Fluid Driven by Electroosmosis
In the microfluidic devices of the invention the fluid is driven, at least in part, by electroosmotic pumping. Provided that electroosmotic force contributes, at least partly, to the velocity of a fluid flowing in a capillary or in a microfluidic device, the fluid is considered as driven by electroosmosis. Preferably, the flow velocity of the fluid is determined decisively by the electroosmotic effect.
Manipulating Flow Properties
“Manipulating flow properties” is meant as modifying or altering the magnitude and/or the direction of the flow velocity of a fluid driven by electroosmosis in a microfluidic device. In the simplest case the fluid flow is slowed down or accelerated. However, if the light sensitive superficial material is illuminated and an appropriate geometry is provided the direction of the flow can be modified as well.
Surface Adjacent to a Fluid
A “surface adjacent to a fluid” is meant herein as the surface of a microspace or microchannel being in contact with the flowing fluid. In practice the surface is a thin layer of finite thickness and its material property defines the electroosmotic flow under the given physical conditions. According to the invention a material property of at least a part of the surface adjacent to a fluid may change due to a modification in the illumination. Such a surface, forming boundary of a fluid and having a property changeable by the action of light, may be prepared e.g. by creating a coating, preferably a thin layer, of a light sensitive material.
Light
The term “light” in the specification covers both visible and non-visible light, e.g. preferably includes ultraviolet, visible and infrared light. For practical applications light within the 400 to 700 nm wavelength (i.e. substantially the visible) range appears to be advantageous. It is to be noted that use of monochromatic light (e.g. laser) may often be preferred. The light to be used depends of course from the light sensitive material applied.
Modification of Illumination
According to the invention flow properties may be manipulated, e.g. controlled or switched by light. Upon modification of illumination, we modify the illumination of that part of the surface adjacent to the fluid, which is covered by light sensitive material. More closely, modification of illumination is understood as a modification in the intensity and/or wavelength of the light effecting a change in the surface conductivity (or specific resistivity) of the light sensitive material at the surface. A change of these material properties then results in the manipulation of the flow. A modification of illumination involves the case when the light causing the change of property, is e.g. switched off (dark state).

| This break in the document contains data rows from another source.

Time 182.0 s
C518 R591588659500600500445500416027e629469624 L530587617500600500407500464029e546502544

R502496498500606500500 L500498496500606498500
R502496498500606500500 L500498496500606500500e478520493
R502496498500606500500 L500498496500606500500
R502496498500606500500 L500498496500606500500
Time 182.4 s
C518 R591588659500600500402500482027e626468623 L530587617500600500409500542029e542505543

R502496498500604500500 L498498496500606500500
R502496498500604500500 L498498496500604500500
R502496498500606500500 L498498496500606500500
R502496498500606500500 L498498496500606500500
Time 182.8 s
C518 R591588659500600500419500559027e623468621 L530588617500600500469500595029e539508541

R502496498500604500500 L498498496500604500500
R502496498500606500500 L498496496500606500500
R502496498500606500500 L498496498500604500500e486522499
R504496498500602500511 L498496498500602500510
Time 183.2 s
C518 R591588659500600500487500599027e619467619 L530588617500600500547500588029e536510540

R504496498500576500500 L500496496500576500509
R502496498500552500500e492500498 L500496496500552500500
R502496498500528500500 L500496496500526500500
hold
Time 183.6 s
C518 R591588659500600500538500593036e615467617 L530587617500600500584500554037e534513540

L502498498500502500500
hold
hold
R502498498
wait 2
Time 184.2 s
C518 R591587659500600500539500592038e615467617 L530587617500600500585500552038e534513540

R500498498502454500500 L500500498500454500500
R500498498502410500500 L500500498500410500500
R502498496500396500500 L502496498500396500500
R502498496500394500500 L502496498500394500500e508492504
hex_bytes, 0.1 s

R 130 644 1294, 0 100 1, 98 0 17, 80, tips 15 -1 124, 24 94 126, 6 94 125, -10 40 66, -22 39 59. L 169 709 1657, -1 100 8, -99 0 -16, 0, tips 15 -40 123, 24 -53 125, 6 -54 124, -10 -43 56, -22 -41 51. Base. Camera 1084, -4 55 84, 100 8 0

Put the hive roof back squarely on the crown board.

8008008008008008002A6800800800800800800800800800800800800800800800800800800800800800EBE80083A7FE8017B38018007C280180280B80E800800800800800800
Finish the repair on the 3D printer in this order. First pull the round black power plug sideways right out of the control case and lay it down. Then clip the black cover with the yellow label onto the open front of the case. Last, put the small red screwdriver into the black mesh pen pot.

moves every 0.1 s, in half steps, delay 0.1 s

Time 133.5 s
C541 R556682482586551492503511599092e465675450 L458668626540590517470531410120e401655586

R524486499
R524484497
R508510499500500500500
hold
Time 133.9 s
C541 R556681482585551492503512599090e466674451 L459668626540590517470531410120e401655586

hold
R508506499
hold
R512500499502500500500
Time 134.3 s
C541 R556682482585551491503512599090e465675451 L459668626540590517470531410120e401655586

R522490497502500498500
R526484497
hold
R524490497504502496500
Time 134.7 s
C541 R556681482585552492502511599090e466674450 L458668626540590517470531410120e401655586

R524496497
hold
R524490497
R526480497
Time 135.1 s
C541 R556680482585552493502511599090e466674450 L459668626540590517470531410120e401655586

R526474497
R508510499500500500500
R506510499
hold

Reversible change of a property is a change which partly or entirely disappears after the effect causing it has been ceased. Preferably, the property is restored at least in 50%, preferably the original property is substantially restored.
Light Sensitive Material
A “light sensitive material” is a material the surface charge, surface charge density or surface conductivity (or resistivity) of which changes due to a modification of illumination (in short: by the action of light). In the microfluidic devices of the invention at least a part of the microchannel wall is either made of a light sensitive material or coated by such a material, preferably by a thin layer thereof.
If the charge density of a surface is changed by the action of light, this results in a change of the charge density of the fluid layer being in contact with the surface of altered charge density. This, in turn, results in an alteration of fluid flow raised by the electric field. Such a light sensitive material is, for example but not limited thereto, TiO2, SnO2, WO3, V2O5; these materials emit electrons by the action of light; a feature contributing to changing the surface charge. Such materials may be e.g. films of certain proteins, e.g. bacteriorhodopsin. The present inventors found that if essentially only the surface charge of a material, e.g. TiO2, is changed upon illumination, the effect on flow velocity is rather small and it is inappropriate for practical purposes.
If the surface conductivity is changed by the action of light, this results in the change of the electric field strength in the fluid being in contact with the surface; thereby the flow of the fluid due to the electric field will be modified. If the resistivity of the surface is decreased, preferably decreases to at least 60% or 50%, preferably 40%, 30% or even 20% or 10% of the original resistivity, preferably the surface becomes conductive or more conductive, the material is considered photoconductive (or photoelectric, i.e. becoming conductive by the action of light). As used herein, a material is “conductive” if it is able to conduct electricity, e.g., a conductor or a semiconductor.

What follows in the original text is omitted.